Immunization against disease


  • Improving levels of immunization
  • Providing sufficient vaccination
  • Vaccinating against disease
  • Assuring maximum disease immunity
  • Employing immunotherapy

Description

Harnessing the immune system to treat chronic infectious diseases or cancer. Injecting antigens (active immunization) or serum or serum fractions (passive immunization) into the body to create artificial immunity in humans and animals. The most common form is active immunization. It is usually a series of injections, inhalations or oral doses of preparations obtained from micro-organisms or their metabolic products. The series of two or more injections produce immunizations for a year or more through the formation of specific antibodies (specialized immune cells that recognize specific proteins) and immune cells and through stimulating non-specific immunity factors. Passive immunization is produced by injecting a preparation containing pre-formed antibodies, which neutralise toxins, inactivate the causative agent, and prevent the agent from spreading. Passive immunization creates immunity for periods of up to a month. It is used to prevent the spread of disease or to mitigate its course.

Context

Each year, 2 million children die from vaccine-preventable disease.

Implementation

Poliomyelitis, tetanus, measles, whooping cough, diphtheria and tuberculosis still kill more than eight million children each year. In 1974, only 5 percent of children in developing countries were immunized against these diseases. Fifteen years ago, the benefits of immunization were restricted to no more than 15 percent of the developing world's population. In 1994, as a result of the efforts of UNICEF and WHO, there is an 80 percent immunization rate, saving the lives of more than 3 million children each year at a cost of about US$1,400 million, as well as half a million cases of polio each year. It is proposed to increase the coverage of this Expanded Programme of Immunization (EPI) to 95 percent coverage of the world's children. Expansion would have significant impact on children in poor households, who make up a disproportionately large share of those not yet reached by the EPI. Other vaccines, particularly those for hepatitis B and yellow fever, could be added to the six currently included in the EPI, as could vitamin A and iodine supplements. In most developing countries such an "EPI Plus" cluster of interventions in the first year of live would have the highest cost-effectiveness of any health measure available in the world today. Countries that have seen a substantial rise in tetanus vaccinations from 1990 to 1992 include inter alia: Guinea (60 percent rise); Sri Lanka (25 percent rise); Viet Nam (24 percent rise); the Philippines (22 percent rise). In Somalia, during a successful immunization campaign, 700,000 children (nearly 50 percent of the total under-five population) received one dose of measles vaccine and were given vitamin A supplements.

The children's vaccine initiative (CVI) is a broad-based coalition of organizations, distinguished research scientists, and UNICEF's commitment to improve children's health through the development and sustainable delivery of existing and new vaccines. In 1993, a CVI task force sponsored teams of experts to visit Bangladesh, Egypt, India, Indonesia, Iran, Mexico, Pakistan, the Philippines, South Africa and Viet Nam to develop national vaccine supply plans, assess local production capacity and evaluate quality control.

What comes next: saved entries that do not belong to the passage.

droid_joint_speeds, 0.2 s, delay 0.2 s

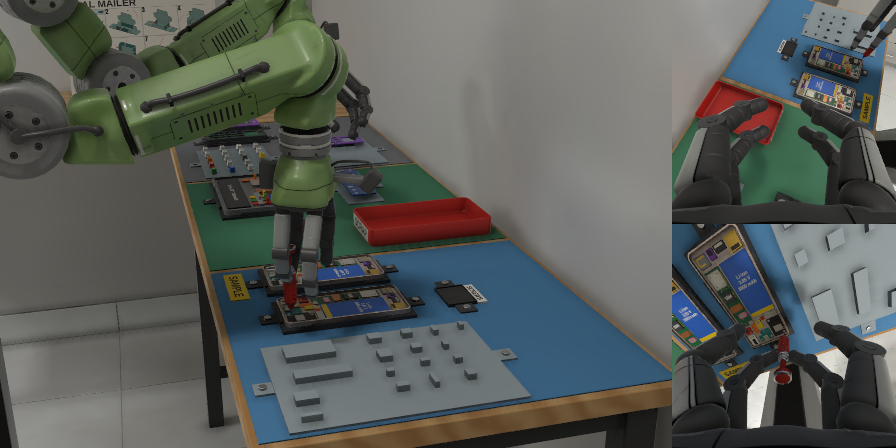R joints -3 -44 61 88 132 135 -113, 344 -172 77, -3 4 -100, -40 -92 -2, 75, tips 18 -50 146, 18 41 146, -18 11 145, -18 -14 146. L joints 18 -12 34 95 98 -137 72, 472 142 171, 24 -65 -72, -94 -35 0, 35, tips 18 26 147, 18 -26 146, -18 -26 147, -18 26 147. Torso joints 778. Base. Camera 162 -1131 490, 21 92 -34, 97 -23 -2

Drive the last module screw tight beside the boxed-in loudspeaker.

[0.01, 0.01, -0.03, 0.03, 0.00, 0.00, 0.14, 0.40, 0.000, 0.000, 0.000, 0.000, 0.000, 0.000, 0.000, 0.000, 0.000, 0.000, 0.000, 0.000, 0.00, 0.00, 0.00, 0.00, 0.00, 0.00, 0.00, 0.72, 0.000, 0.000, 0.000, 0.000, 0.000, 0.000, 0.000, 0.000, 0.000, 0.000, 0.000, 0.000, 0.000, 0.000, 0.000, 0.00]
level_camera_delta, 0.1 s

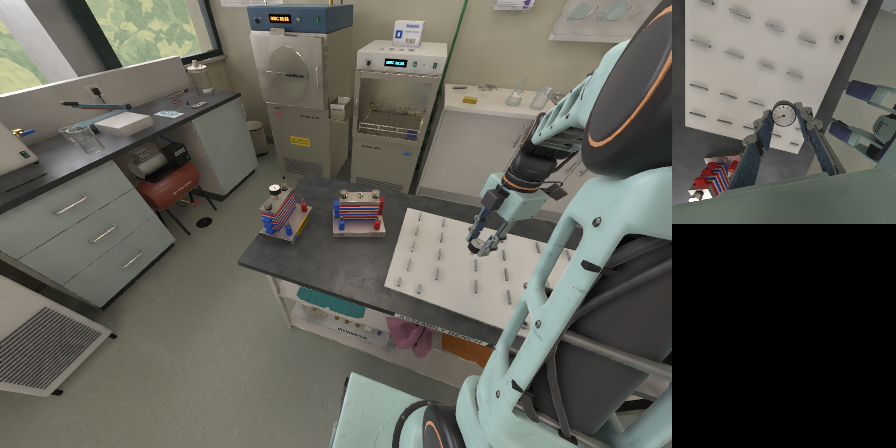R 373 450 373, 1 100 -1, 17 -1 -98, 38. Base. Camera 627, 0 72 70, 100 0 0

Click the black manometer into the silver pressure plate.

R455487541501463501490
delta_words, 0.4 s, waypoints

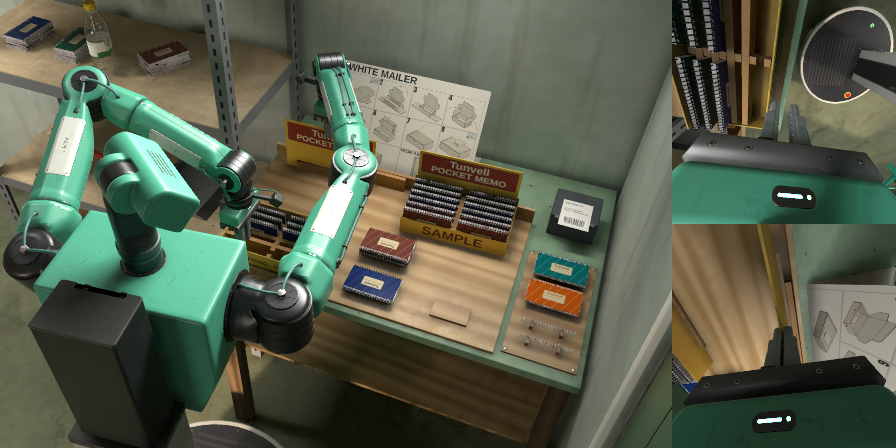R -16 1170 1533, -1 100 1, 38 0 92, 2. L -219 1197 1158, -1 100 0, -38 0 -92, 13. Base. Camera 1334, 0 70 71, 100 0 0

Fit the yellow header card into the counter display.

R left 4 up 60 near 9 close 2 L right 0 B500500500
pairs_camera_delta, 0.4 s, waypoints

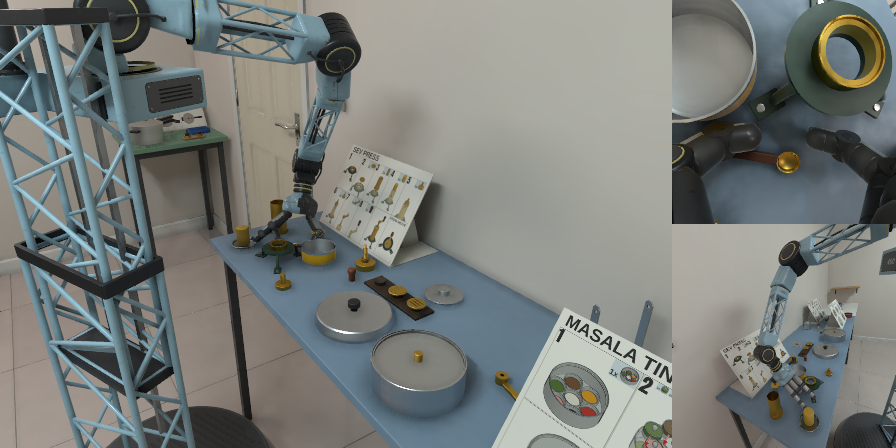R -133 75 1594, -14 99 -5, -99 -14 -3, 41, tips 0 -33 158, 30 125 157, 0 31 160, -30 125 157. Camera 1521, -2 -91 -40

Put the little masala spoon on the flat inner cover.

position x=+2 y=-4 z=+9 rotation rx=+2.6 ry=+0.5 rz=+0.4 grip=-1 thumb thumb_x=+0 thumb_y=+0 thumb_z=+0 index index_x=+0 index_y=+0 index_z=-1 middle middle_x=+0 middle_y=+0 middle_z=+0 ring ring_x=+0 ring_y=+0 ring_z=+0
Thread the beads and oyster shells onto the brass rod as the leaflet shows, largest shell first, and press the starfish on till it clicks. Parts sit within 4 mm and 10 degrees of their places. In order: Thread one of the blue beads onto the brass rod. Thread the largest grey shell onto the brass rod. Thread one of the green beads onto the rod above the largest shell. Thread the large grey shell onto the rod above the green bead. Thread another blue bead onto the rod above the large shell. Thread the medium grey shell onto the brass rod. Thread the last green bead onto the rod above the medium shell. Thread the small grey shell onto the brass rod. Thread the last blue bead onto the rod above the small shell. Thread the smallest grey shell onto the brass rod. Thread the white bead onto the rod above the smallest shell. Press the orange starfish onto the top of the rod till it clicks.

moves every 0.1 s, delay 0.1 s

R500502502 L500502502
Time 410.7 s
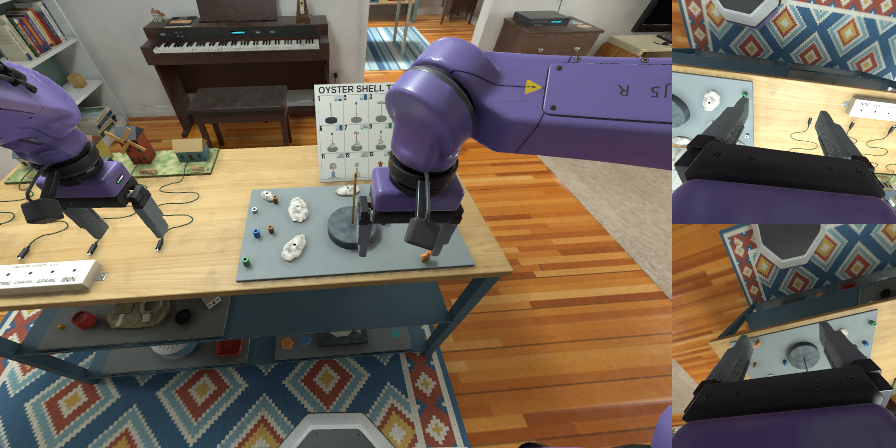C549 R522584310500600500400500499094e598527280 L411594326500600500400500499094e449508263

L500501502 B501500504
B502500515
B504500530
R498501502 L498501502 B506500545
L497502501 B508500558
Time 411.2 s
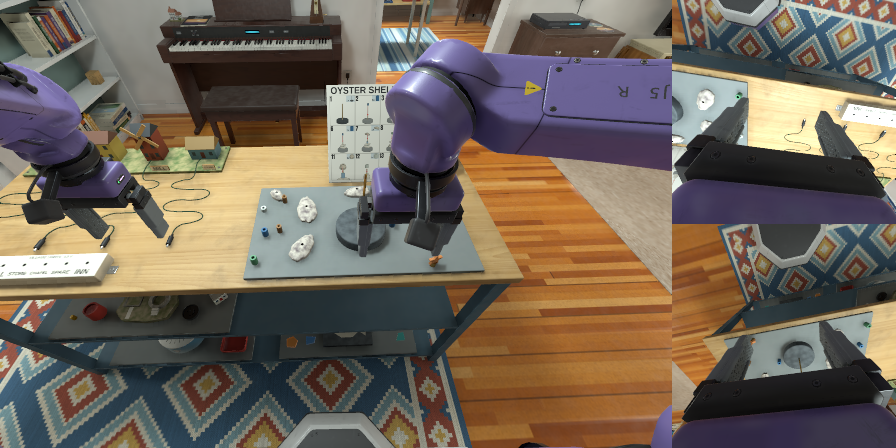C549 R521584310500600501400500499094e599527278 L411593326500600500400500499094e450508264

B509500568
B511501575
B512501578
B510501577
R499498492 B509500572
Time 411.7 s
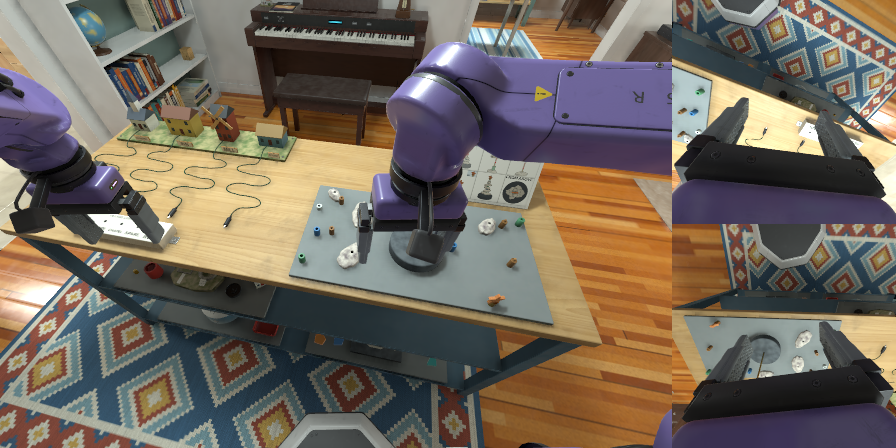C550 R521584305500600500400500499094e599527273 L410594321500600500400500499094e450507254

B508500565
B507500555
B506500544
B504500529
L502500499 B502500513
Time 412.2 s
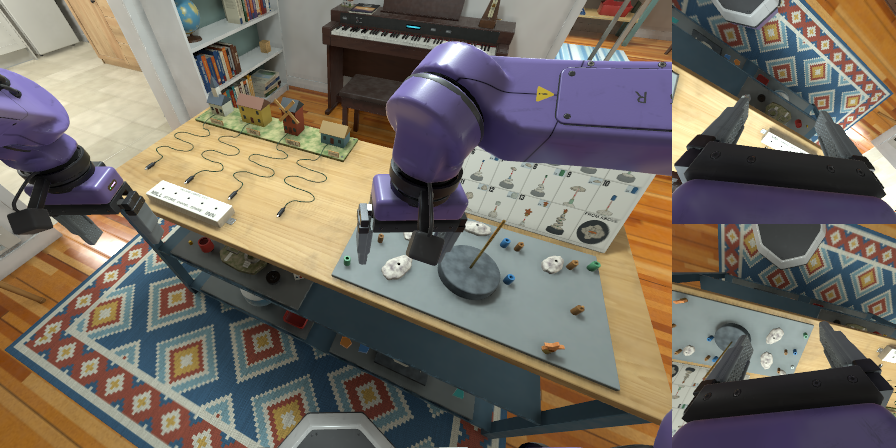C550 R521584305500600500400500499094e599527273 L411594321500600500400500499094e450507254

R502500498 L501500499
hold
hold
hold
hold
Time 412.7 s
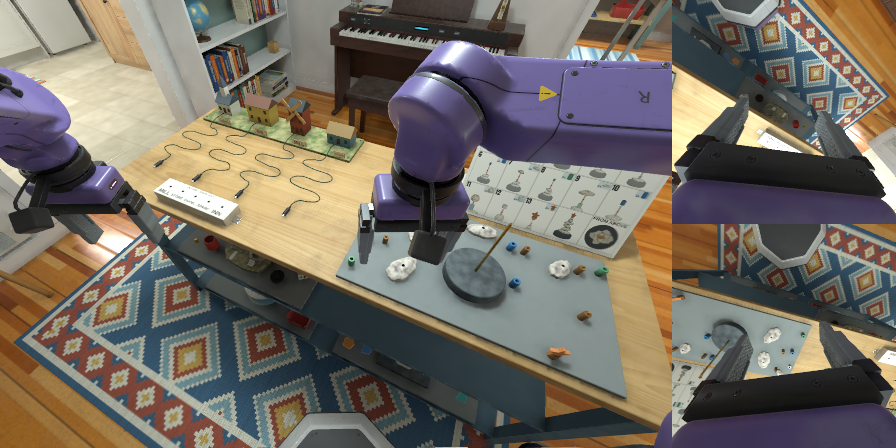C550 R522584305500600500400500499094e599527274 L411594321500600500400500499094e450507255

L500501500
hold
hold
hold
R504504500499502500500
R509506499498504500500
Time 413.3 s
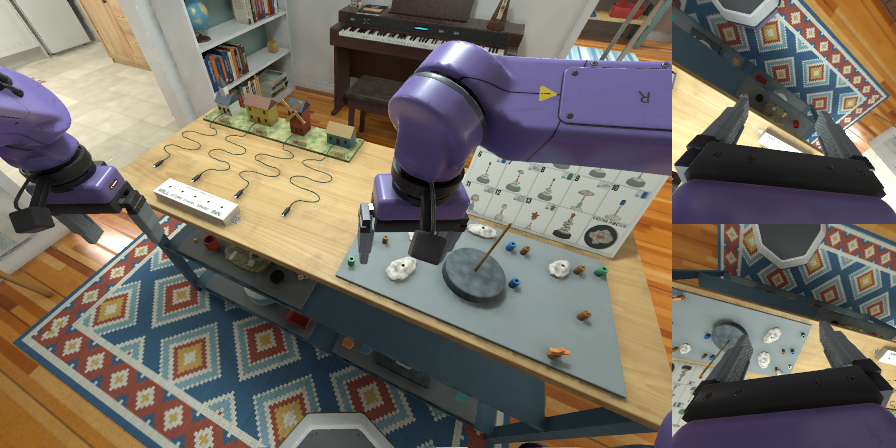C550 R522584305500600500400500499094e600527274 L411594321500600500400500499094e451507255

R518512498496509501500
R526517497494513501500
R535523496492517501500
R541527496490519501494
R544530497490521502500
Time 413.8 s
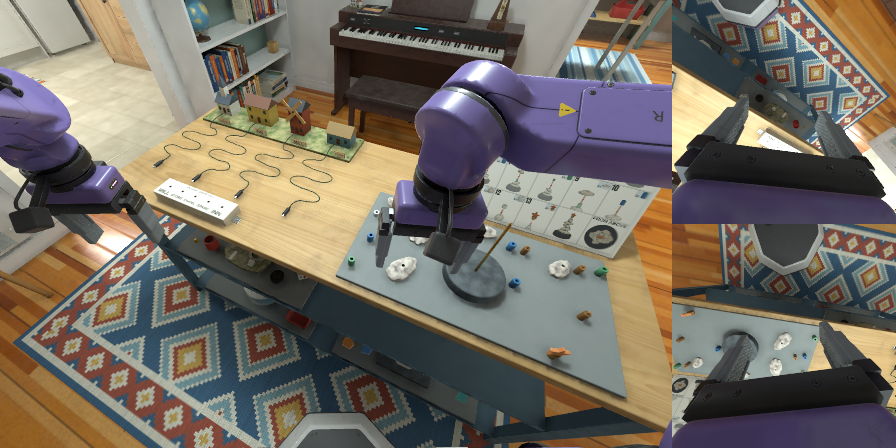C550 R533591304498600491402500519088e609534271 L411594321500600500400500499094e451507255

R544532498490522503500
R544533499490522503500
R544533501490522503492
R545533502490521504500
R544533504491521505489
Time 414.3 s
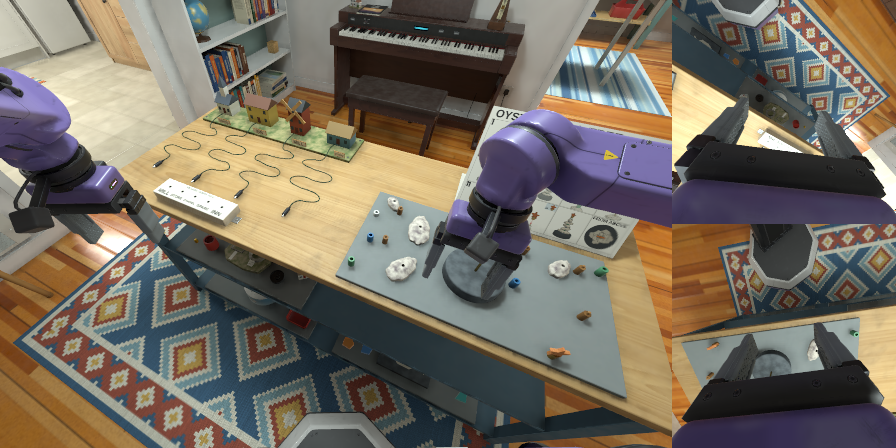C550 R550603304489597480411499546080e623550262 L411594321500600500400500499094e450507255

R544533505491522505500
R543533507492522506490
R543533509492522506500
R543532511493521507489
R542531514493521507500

A 2003 survey of parents of 21,000 children in the USA found that overall, 75% got their full quota of vaccines against eight childhood diseases – diphtheria, measles, mumps, whooping cough, polio, rubella, tetanus and Haemophilus influenzae diseases. This compares to 73.7% in 2001 and levels below 70% in the 1960s. Gaps in coverage remained with southwestern and northwestern states with the worst record. One problem is that parents have trouble keeping track of all the vaccines their children need, but a small movement of parents who question the value of vaccines is also having an impact, experts have found. While schools require children to be fully vaccinated for enrollment, states allow parents to opt out for religious reasons and, increasingly, because of "philosophical" opposition.

Claim

  1. Along with nutrition and sanitation, immunization can eliminate 90 percent of preventable deaths in under-developed countries.

Counter claim

  1. Immunizations result in a small percentage of deaths. It is necessary to weigh the risk of the immunization against the risk of the disease.

  2. Introducing foreign agents into the body is unnatural; for this reason it is opposed by some religious groups.

  3. Vaccination does not account for the impressive declines in mortality seen in the first half of the 20th Century. Nearly 90% of the decline in infectious disease mortality among US children occurred before 1940, when few antibiotics or vaccine were available.